O entender-se não caber impugnação da solicitação de pagamento “intermédia”, chamemos-lhe assim, não envolve nenhuma diminuição das garantias do interessado. Na verdade, de duas, uma: ou acata a solicitação e procede à entrega da quantia em causa, aguarda pela notificação da conta e interpõe contra ela, querendo, e no tempo próprio, o recurso pertinente; ou abstém-se de (ou nega-se abertamente a) pagar, caso em que o pedido de registo será recusado – recusa esta da qual evidentemente poderá, nos termos gerais, recorrer. Nem é de resto muito diferente o cenário em sede de típico suprimento de deficiências: a notificação que o interessado receba rogando-lhe que junte este ou aquele documento sob pena de o registo se qualificar desfavoravelmente não é desde logo formalmente atacável, no juízo de qualificação que antecipe – não concordando com a razão de ser da diligência e não querendo cumpri-la, a discussão impugnatória que a propósito queira travar terá de reservá-la para o momento em que a qualificação desfavorável cominada se haja transformado em qualificação minguante efectiva.”
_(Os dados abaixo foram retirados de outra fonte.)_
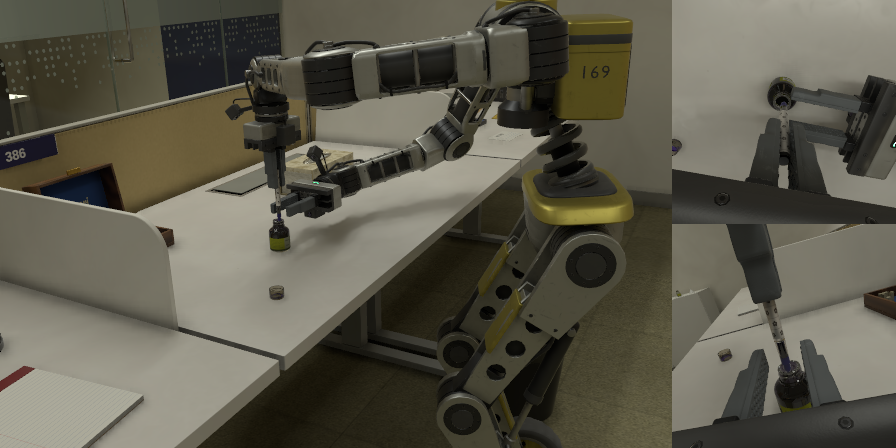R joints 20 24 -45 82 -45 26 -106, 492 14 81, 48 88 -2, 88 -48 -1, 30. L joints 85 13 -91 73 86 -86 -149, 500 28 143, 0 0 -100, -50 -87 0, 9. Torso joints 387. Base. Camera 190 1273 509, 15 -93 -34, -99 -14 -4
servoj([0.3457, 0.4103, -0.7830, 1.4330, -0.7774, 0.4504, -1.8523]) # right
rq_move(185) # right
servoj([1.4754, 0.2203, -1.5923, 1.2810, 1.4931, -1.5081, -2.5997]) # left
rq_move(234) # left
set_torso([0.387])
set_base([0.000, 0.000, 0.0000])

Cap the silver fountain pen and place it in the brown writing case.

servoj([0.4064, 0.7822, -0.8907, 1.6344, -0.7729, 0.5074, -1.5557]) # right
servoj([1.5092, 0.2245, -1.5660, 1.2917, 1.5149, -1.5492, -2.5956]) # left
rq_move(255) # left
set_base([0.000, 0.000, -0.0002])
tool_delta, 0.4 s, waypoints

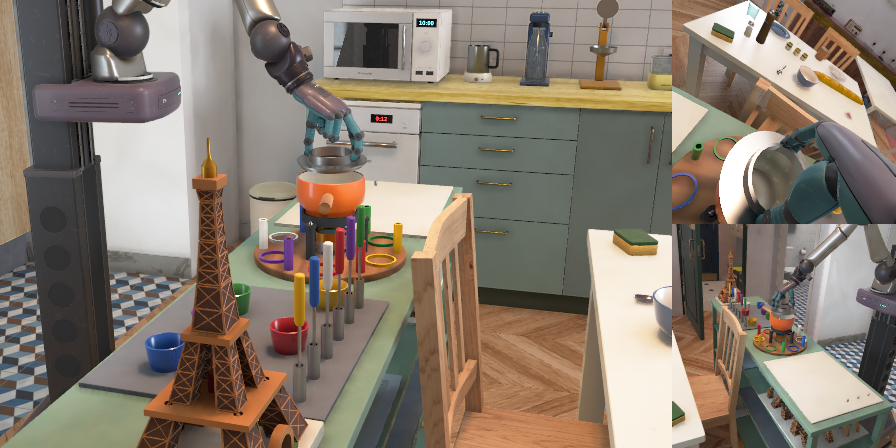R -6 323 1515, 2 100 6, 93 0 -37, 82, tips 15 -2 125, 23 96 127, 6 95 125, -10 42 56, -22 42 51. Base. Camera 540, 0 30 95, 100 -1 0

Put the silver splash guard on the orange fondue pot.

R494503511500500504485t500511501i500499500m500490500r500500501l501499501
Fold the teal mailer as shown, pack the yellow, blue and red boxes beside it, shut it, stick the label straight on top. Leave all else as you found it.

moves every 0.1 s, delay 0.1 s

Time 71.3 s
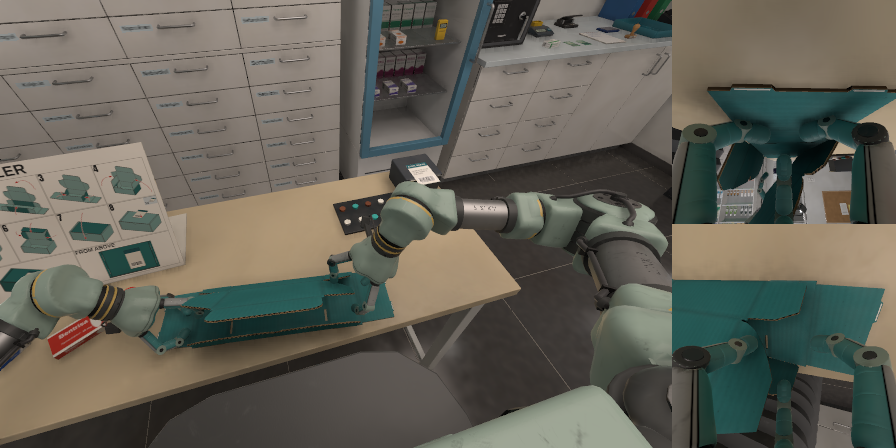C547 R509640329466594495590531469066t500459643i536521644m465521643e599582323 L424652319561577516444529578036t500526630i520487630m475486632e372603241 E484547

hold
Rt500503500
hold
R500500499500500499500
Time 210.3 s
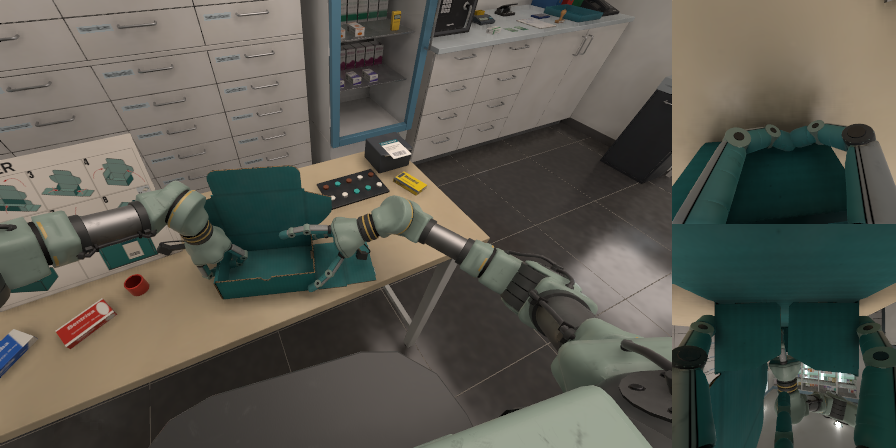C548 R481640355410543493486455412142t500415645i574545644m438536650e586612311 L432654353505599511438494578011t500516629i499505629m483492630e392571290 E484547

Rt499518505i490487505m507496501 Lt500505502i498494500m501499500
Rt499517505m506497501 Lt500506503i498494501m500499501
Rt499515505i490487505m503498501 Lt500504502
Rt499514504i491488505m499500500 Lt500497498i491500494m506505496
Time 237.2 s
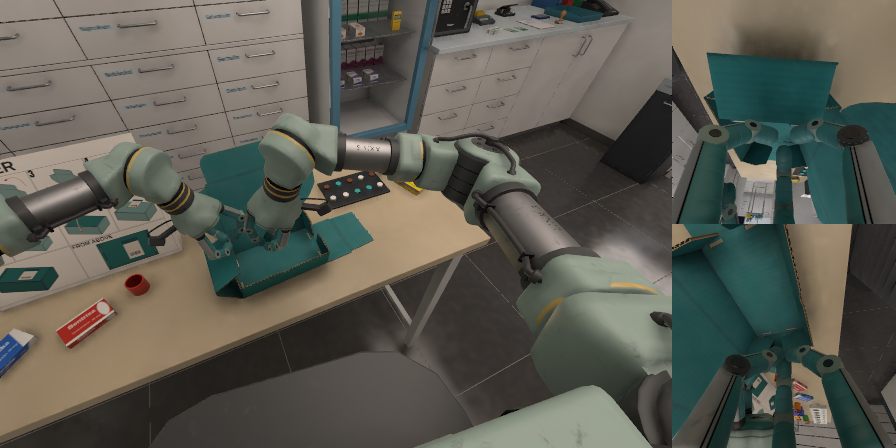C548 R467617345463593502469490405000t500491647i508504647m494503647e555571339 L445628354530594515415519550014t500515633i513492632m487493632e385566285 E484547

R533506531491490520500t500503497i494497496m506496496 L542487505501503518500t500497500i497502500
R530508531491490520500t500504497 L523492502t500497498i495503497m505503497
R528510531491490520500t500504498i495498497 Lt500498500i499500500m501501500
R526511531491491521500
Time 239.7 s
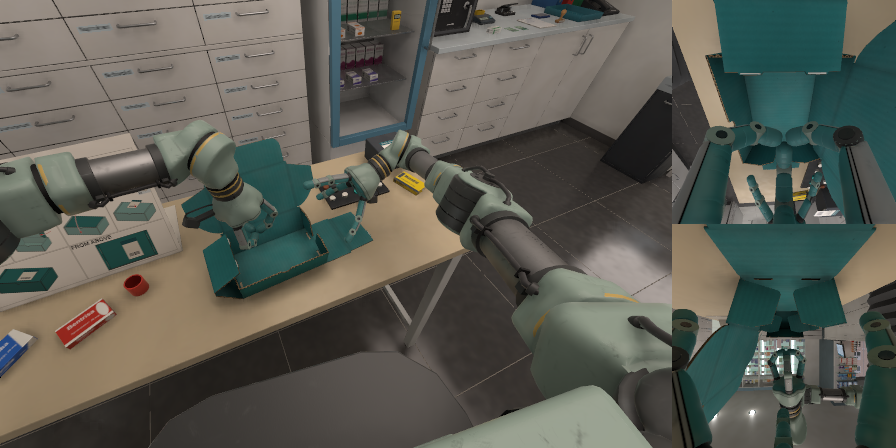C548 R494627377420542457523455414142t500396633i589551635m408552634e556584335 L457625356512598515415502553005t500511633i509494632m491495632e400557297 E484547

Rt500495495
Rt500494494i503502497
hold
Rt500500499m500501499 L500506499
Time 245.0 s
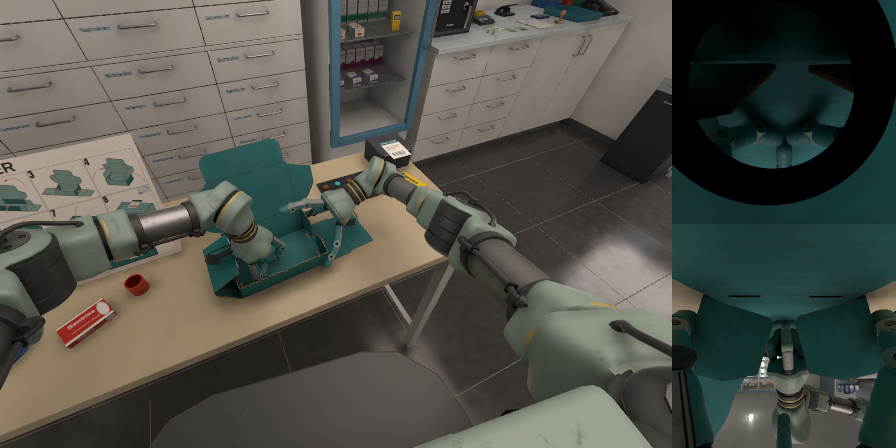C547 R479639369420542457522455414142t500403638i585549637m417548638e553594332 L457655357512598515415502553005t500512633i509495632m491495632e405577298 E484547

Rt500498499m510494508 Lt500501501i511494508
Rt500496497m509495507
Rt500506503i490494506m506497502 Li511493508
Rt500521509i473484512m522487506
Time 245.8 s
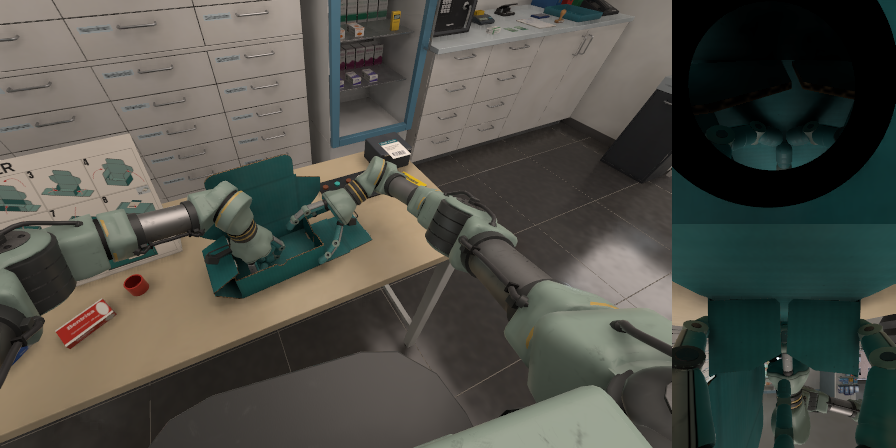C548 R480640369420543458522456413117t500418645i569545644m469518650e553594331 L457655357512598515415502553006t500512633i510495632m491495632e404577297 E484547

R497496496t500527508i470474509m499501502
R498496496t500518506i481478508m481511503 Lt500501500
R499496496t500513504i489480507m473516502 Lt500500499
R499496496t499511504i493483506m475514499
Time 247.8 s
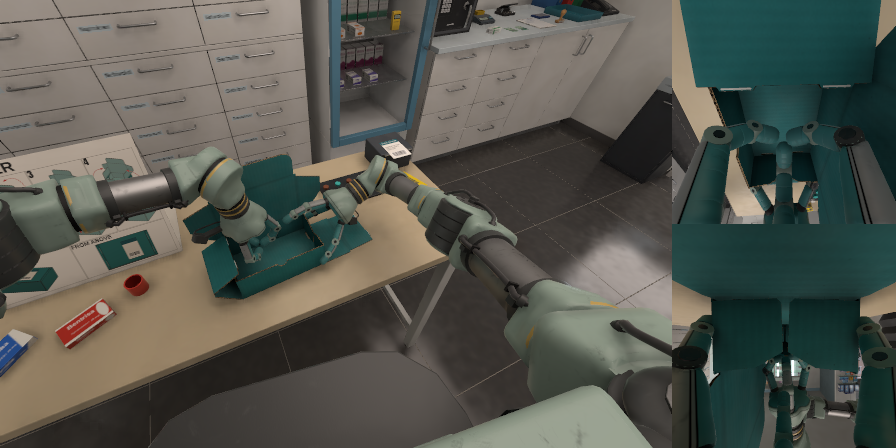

A situação dos autos enquadra-se claramente na facti-species que na conclusão se prefigura: o presente recurso deve em conformidade ser rejeitado.
7 A posição foi assumida no parecer emitido no proc. CP 6/2009 SJC-CT (ponto 2.2),
na linha do que se defendera no cit. proc. Rco 39/2007 DSJ-CT (ponto 1.2.). A impugnação dos presentes autos, no tempo e no modo em que foi interposta – expressamente invocando, aliás, o art. 147.º-C, do CRP – reconduz-se para nós claramente à figura do recurso hierárquico de conta. Deve pois proceder-se à restituição da importância de €150,00 paga no dia 11/08/2010.